Short term rates will remain near the current levels because the FED cannot raise interest rates yet and risk slowing the economy. As the economy does improve, macro investors will move their investments from the longer term T-bills into other more attractive assets. With more investors selling their T-bills, the price will lower sending the corresponding T-Bill rate higher.This all makes sense. And with CMBS down to a trickle (from $78.5B to $10.8 B in the first four months of 2007 compared to 2008, and a recent prediction of but $35 billion for the whole year), it is understandable.

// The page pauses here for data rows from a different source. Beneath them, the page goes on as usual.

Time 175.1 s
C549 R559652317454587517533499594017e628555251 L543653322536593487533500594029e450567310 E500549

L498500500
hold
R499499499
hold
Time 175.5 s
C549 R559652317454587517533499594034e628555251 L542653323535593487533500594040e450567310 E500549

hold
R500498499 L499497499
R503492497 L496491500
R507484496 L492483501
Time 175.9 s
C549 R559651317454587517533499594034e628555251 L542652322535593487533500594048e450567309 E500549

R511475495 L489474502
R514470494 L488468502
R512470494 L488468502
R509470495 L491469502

Here's another take from NREI (courtesy of Traffic Court):
The market for commercial mortgage-backed securities (CMBS) will begin to recover when issuers and bond buyers agree on pricing, probably late this year or early in 2009, observers say. Once that begins to happen, however, a potential flood of pent-up trading could plunge the market back into price volatility and value losses.Yeah, there could be a flood at some point, but so long as fundamentals are sound we ought to be all right. Layoffs that also are combined with tenants dumping space or not renewing leases would be the worrisome factor. But we don't have a glut that I can see, at least not in many sectors.

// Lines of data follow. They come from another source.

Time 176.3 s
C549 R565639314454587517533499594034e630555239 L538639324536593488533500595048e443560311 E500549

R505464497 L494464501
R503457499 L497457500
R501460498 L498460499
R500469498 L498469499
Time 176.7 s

The worry that CMBS investors will unload large volumes of bonds and affect pricing is one of the forces stalling the CMBS market today, according to real estate attorney Doug Buck, a partner at Foley & Lardner LLP in Madison, Wis. “A lot of people are holding these CMBS issues in their portfolios right now and the fear is that these would be dumped onto the market and the pricing would come way down,” Buck explains. “There’s a huge quantity of these things that are on people’s books, and they’re not really trading at the moment.”